If you gift your child the home before you die and they sell it at a future date, they will pay capital gains tax based on the market value when they received the home and the sale price when they sold.

Your Children Could Owe Estate Taxes

One alternative is to place the home in a living trust, where it will be transferred to your children upon your death. However, living trusts will not shield your home from estate taxes. Additionally, if you are trying to pay down your assets to qualify for Medicaid, a living trust won’t help, according to go.hfcu.org, the Hanscom Federal Credit Union blog.

Investing for Everyone

You or Your Children Could Lose the Home

If you gift the home to offspring, add them to the deed while you are living or even sell the home to them, there’s a risk of losing your asset. If any child on the deed gets into financial difficulties and can’t pay the mortgage, the home could face foreclosure. Other issues, such as divorce, can also put the house at risk.

Your Children May Not Want the Home

In addition to the financial and legal ramifications involved in passing your home onto your children, there are also some practical reasons not to do it.

Your children may not want the home. If so, after your death they will be saddled with the additional burden of sorting through your belongings to sell, donate or throw away, and also selling the home. If it’s the childhood home they grew up in, this can be fraught with mixed emotions, too.

Investing for Everyone

Your Children May Not Be Able to Afford the Home

If your children decide to sell the house, they will be responsible for mortgage and property taxes while the house is on the market. If you plan to bequeath your home to your children, you should ensure you are also leaving them enough cash to cover the mortgage payments. Otherwise, they could lose the home to foreclosure.

Your heirs will also have to maintain the home and pay for upkeep and repairs. Being saddled with these additional costs could cause them to sell the home at a lower price, just to remove the responsibilities of homeownership.

It Can Cause Family Arguments

If one child wants to keep the home and their siblings do not, this can also create conflict. Can the sibling who wants to keep the home afford to buy out the siblings’ share? Will the other siblings agree to a reasonable payment plan?

Investing for Everyone

Before you leave your home to your children, collectively, or even one child in particular, make sure the whole family agrees on the terms. The terms should be spelled out clearly in your will.
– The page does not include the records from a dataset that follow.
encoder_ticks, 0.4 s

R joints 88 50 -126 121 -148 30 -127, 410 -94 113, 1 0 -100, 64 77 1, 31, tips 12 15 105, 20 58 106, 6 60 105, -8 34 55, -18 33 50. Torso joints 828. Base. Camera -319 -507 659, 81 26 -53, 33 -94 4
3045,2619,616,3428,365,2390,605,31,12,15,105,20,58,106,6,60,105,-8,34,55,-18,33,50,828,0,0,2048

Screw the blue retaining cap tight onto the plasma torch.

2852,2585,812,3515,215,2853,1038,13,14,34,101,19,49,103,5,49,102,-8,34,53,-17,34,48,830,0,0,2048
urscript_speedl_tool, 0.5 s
Otherwise, leaving your home to your children could create unintended stress on the family.

Final Note

Of course, in some instances, bequeathing your home to your children after you die could be the best move. As long as everyone is in agreement on the terms, leaving your home to a child can help preserve generational wealth while giving young adults a head start with a house of their own.
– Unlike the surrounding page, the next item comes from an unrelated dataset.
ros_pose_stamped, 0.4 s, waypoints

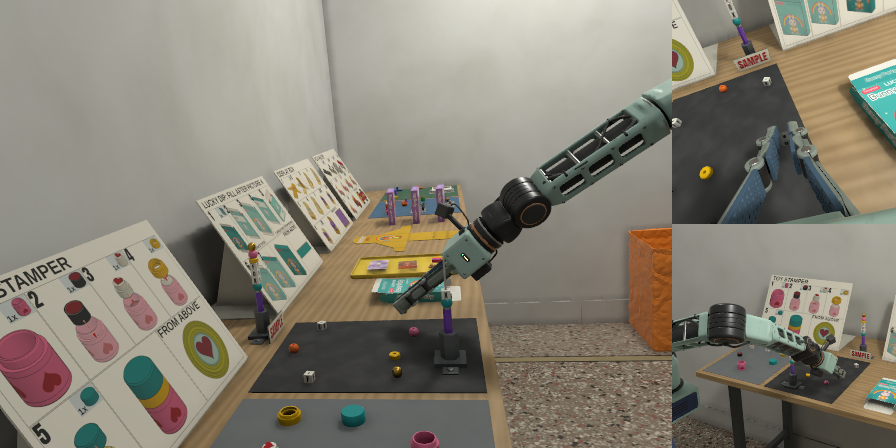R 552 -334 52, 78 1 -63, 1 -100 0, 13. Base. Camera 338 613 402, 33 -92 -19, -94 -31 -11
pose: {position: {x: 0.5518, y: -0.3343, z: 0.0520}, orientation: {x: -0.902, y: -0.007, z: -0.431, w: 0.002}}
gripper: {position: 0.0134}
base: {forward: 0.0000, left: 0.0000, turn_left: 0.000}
If you decide you want your child or children to take over your home after you die, a trust might be the best way, according to ISVGlaw.com, the website for Melville, NY-based legal firm Schneider, Garrastegui & Fedele. A trust can help your children avoid capital gains taxes on the property, help avoid the hassles of probate, and keep the home under your control until you die.

Investing for Everyone

More From GOBankingRates

  • 7 Home Items To Avoid Buying in 2024
  • How To Retire on $2,000 a Month: A Frugal Living Guide
  • One Simple Way to Earn More on Your Savings in 2024
  • The Biggest Mistake People Make With Their Tax Refund -- And How to Avoid It
Generational Wealth: 7 Reasons to NOT Leave the Family Home to Your Children (2024)
Top Articles
Latest Posts
Article information

Author: Gov. Deandrea McKenzie

Last Updated:

Views: 5998

Rating: 4.6 / 5 (46 voted)

Reviews: 85% of readers found this page helpful

Author information

Name: Gov. Deandrea McKenzie

Birthday: 2001-01-17

Address: Suite 769 2454 Marsha Coves, Debbieton, MS 95002

Phone: +813077629322

Job: Real-Estate Executive

Hobby: Archery, Metal detecting, Kitesurfing, Genealogy, Kitesurfing, Calligraphy, Roller skating

Introduction: My name is Gov. Deandrea McKenzie, I am a spotless, clean, glamorous, sparkling, adventurous, nice, brainy person who loves writing and wants to share my knowledge and understanding with you.